In this world where decisions are a way of life,
Other people’s problems, they overwhelm my mind.

David Byrne

Insurance companies, like other businesses, generally prefer to litigate disputes with consumers in federal court, and they often invoke diversity jurisdiction to get there. Diversity jurisdiction over declaratory judgment actions is discretionary, however, and courts sometimes find they should abstain from exercising it in situations that might “interfere with the orderly and comprehensive disposition of a state court litigation.” Brillhart v. Excess Ins. Co. of America, 316 U.S. 491 (1942). See, e.g., Nami Resources Co., LLC v. South Mississippi Elec. Power Ass’n, No. 12-68-GFVT (E.D. Ky. March 29, 2013). In the Ninth Circuit, for example, “[t]here is no presumption in favor of abstention in declaratory judgment actions generally, nor in insurance cases specifically.” Nevertheless, courts “generally decline to assert jurisdiction in insurance coverage and other declaratory relief actions presenting only issues of state law during the pendency of parallel proceedings in state court.” Chartsis Specialty Ins. Co. v. Telegraph Hill Properties, Inc., Nos. C 11-05696-RS, 12-02935-RS (N.D. Cal. April 16, 2013).
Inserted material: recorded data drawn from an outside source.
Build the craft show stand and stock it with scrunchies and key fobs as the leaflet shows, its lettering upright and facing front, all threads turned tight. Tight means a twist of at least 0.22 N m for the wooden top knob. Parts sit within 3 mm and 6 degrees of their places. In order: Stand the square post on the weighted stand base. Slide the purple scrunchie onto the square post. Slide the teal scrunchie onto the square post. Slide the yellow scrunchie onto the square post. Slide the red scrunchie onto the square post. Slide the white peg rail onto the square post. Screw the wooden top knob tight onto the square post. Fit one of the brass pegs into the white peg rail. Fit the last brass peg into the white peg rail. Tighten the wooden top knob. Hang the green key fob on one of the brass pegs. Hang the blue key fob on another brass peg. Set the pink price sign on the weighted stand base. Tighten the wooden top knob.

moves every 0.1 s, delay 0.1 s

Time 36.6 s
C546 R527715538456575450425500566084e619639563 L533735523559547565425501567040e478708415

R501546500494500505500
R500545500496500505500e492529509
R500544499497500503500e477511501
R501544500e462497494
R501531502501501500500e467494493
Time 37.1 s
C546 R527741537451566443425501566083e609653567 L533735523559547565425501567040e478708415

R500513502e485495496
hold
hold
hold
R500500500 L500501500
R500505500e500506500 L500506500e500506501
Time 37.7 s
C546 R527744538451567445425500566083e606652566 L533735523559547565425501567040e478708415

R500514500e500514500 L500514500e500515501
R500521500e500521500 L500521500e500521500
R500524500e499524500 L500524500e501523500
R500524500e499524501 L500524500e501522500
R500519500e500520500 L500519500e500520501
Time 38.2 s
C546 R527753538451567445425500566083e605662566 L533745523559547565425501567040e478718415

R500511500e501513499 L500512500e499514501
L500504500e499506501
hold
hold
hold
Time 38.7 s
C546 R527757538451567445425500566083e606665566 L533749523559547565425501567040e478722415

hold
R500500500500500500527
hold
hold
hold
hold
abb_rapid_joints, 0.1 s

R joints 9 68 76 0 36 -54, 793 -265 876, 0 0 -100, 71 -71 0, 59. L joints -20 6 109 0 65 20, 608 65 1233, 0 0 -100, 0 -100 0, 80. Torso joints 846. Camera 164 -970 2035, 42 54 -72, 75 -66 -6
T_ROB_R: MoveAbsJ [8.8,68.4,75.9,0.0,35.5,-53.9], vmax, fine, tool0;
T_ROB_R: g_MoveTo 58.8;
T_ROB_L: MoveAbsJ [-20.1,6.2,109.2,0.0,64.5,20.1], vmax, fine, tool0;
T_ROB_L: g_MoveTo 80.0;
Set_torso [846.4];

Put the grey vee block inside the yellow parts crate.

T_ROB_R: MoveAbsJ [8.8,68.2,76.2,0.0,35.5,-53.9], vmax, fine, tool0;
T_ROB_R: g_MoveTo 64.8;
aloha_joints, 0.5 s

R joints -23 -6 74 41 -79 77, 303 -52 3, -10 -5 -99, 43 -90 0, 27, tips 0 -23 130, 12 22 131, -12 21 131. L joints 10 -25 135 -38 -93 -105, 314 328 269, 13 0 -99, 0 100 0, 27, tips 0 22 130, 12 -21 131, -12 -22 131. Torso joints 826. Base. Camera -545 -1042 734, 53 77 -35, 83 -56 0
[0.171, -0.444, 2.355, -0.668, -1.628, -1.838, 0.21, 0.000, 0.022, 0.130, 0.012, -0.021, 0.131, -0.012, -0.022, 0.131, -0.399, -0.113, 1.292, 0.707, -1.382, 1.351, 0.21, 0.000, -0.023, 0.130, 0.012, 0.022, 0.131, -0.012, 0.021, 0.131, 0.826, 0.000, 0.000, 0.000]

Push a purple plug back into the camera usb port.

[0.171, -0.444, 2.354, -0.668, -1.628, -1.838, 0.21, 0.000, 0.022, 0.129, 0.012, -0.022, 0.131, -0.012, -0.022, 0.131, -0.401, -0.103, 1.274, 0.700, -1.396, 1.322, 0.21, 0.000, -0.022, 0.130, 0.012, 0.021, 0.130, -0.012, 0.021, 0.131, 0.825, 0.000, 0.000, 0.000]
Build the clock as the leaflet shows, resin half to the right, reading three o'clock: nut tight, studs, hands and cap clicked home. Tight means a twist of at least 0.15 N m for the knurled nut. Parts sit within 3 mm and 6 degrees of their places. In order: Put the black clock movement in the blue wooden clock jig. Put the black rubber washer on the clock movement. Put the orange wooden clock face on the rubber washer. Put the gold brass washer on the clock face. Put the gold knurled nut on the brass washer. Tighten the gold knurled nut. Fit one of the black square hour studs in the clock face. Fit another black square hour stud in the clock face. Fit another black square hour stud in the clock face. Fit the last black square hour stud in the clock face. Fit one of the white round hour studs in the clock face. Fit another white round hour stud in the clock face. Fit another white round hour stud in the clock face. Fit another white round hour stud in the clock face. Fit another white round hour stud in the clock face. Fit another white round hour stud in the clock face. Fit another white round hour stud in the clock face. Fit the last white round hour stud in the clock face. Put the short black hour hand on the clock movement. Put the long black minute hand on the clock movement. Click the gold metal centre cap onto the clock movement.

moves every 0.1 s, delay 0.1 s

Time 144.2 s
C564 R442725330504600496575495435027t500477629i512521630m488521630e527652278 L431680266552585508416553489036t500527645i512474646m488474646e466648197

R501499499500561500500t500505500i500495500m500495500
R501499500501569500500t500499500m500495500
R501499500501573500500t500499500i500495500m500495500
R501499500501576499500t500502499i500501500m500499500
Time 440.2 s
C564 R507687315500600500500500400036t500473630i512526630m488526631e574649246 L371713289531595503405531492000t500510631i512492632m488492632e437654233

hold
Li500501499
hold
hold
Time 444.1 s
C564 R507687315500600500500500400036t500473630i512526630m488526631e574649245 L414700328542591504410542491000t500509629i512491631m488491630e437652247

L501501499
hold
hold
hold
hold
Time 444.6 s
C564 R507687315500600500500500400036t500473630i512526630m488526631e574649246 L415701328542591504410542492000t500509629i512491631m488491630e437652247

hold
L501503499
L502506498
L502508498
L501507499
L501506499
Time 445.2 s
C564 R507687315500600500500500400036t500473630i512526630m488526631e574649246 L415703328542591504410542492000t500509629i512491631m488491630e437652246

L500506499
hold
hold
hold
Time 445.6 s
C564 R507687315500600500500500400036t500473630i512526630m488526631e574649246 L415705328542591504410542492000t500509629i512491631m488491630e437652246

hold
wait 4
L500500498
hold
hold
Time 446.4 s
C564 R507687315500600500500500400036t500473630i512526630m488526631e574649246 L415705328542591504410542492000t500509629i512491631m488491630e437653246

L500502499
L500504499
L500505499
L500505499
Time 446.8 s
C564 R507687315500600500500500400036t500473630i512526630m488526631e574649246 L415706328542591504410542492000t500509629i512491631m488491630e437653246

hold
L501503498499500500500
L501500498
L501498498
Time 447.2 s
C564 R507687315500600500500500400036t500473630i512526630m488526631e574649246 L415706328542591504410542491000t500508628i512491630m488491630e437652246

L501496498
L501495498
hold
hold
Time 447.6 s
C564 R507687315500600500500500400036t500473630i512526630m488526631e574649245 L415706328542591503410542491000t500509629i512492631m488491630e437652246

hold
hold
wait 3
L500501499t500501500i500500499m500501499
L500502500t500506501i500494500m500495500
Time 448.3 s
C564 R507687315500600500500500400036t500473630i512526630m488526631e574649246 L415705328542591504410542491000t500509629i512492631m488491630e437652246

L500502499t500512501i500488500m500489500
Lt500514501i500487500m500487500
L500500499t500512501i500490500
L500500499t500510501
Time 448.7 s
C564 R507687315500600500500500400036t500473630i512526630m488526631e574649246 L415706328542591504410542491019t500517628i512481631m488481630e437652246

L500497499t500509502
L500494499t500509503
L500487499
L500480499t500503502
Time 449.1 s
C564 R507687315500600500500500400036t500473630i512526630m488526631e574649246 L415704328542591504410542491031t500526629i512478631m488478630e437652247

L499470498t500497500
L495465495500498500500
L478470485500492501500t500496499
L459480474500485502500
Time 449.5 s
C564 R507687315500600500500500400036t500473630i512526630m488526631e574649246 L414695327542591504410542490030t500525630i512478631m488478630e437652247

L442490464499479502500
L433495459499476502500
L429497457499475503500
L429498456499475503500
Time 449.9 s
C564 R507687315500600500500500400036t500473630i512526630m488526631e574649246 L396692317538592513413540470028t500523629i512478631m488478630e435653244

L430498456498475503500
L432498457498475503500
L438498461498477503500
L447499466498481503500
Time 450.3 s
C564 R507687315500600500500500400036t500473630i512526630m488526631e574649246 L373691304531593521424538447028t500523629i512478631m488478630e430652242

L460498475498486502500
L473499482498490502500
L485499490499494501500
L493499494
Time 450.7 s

Reifer v. Westport Ins. Corp., No. 4:12-CV-0533 (M.D. Pa. May 1, 2013), did not involve “parallel proceedings”; it is a coverage dispute that the defendant insurer removed to federal court, without objection from the plaintiff. The parties fully briefed a dispositive motion (among other motions), and a Magistrate Judge, in a 41-page opinion, upheld the insurer’s position on coverage and recommended that the case be dismissed on the merits. But the district court rejected that recommendation and sua sponte dismissed the case, without prejudice, on the ground that the court did not wish to exercise jurisdiction. In explanation of why it would refuse to hear the case, even after a dispositive motion on the merits had been decided, the court stated:

[T]his action presents the common case of an insurance company coming to federal court, under diversity jurisdiction, to receive declarations on purely state law matters. This weighs heavily against the Court exercising jurisdiction . . . .

Reifer was quoting Allstate Prop. & Cas. Ins. Co. v. Owens, No. 11-4 (W.D. Pa. Jan. 11, 2011), which was the first of a string of similar decisions from the Middle and Western Districts of Pennsylvania. In these cases, the courts have declined to hear declaratory judgment actions about insurance coverage—even in the absence of any state court proceeding—if jurisdiction is based solely on diversity, and if the court is not called upon to interpret federal law. See, e.g., Encompass Indemnity Co. v. Rutherford, No. 12-114 (W.D. Pa. Feb. 10, 2012); Maxum Indemnity Co. v. Heyl & Patterson, Inc., No. 2:11-01111 (W.D. Pa. Sept. 12, 2011).

Owens and its progeny rely heavily on the decision of the U.S. Court of Appeals for the Third Circuit, in State Auto Ins. Cos. v. Summy, 234 F.3d 131 (3d Cir. 2000). Summy was a coverage dispute that was “parallel” to a state court declaratory judgment action (albeit one that the insured filed in response to the insurer’s diversity suit), and it concerned an issue that was “not settled law” in Pennsylvania. The Court of Appeals noted that “it is important that district courts ‘step back’ and allow the state courts the opportunity to resolve unsettled state law matters.” It therefore ruled that the district court should have abstained from hearing the case, because it “[c]learly . . . [fell] outside the area outlined by Brillhart . . . as appropriate for the District Court to exercise its jurisdiction.”

In dicta, however, the Third Circuit suggested that the reasoning of Brillhart, which governed the facts presented in Summy, did not go far enough:

[I]t is important that district courts “step back” and allow the state courts the opportunity to resolve unsettled state law matters. . . . [T]he state’s interest in resolving its own law must not be given short shrift simply because one party or, indeed, both parties, perceive some advantage in the federal forum. When the state law is firmly established, there would seem to be even less reason for the parties to resort to the federal courts.

Although it took them a decade to do so, the courts of the Middle and Western Districts of Pennsylvania now appear to read this statement to mean that, under normal circumstances, there is never a good reason for a federal court to assert diversity jurisdiction over a declaratory judgment case that involves coverage issues under state law.

The court in Reifer noted that this is not the only possible reading. In the Eastern District of Pennsylvania, declaratory judgment cases are still being dismissed only where there is also a parallel state law proceeding. E.g., O’Neill v. GEICO Ins. Co., No. 12-65 (E.D. Pa. Feb. 8, 2012) (“there are no parallel state proceedings here[,] so that any concern about judicial economy is absent”). But in the rest of the state, it now appears to be the law that federal courts will not hear “common” insurance cases, just because nobody can make them.